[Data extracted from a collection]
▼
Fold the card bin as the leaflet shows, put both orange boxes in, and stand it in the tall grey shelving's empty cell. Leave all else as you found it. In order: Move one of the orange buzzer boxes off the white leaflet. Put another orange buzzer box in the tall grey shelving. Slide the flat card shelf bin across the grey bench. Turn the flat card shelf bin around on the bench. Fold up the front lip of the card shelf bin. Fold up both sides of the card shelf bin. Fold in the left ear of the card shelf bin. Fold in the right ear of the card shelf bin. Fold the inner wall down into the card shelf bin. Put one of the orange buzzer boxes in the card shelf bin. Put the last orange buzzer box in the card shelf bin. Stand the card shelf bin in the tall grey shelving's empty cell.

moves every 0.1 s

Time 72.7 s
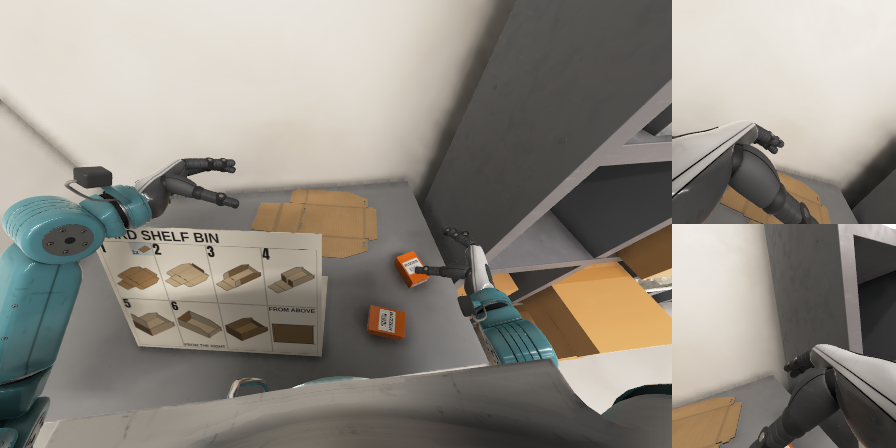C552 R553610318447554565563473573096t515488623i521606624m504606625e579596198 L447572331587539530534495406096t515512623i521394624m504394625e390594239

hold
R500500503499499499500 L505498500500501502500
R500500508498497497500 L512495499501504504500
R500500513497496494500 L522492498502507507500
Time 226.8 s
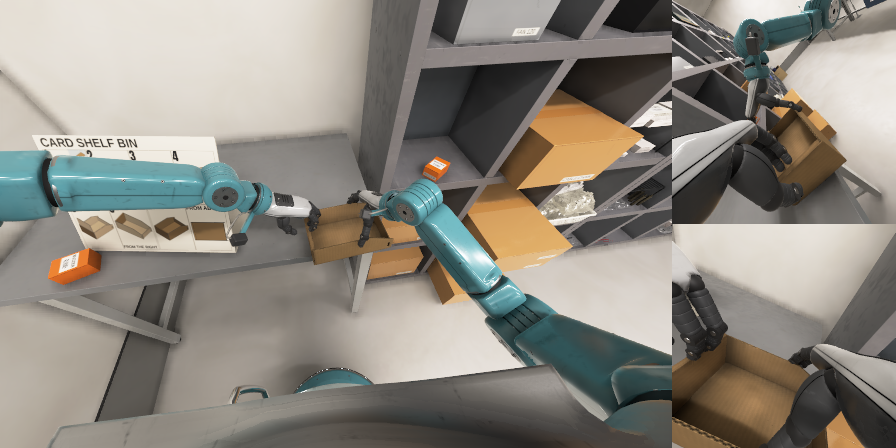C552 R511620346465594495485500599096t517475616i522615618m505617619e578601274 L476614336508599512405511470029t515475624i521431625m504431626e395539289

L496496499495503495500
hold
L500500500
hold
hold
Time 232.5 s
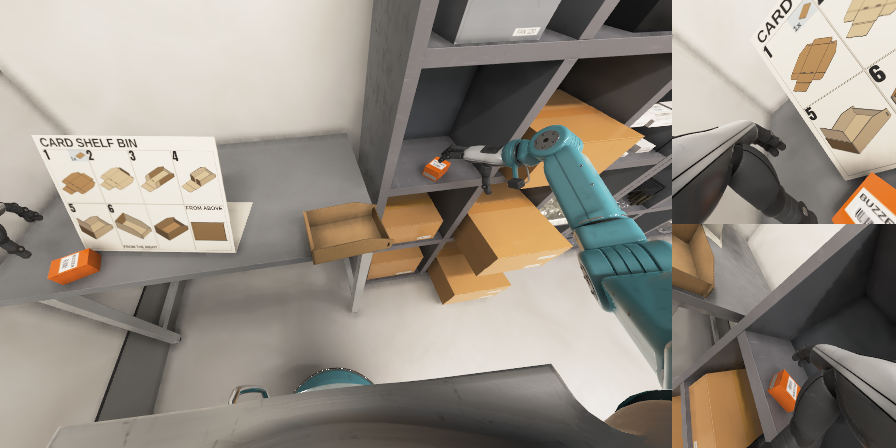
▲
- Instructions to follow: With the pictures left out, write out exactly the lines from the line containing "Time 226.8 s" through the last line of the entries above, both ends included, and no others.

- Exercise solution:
Time 226.8 s
C552 R511620346465594495485500599096t517475616i522615618m505617619e578601274 L476614336508599512405511470029t515475624i521431625m504431626e395539289

L496496499495503495500
hold
L500500500
hold
hold
Time 232.5 s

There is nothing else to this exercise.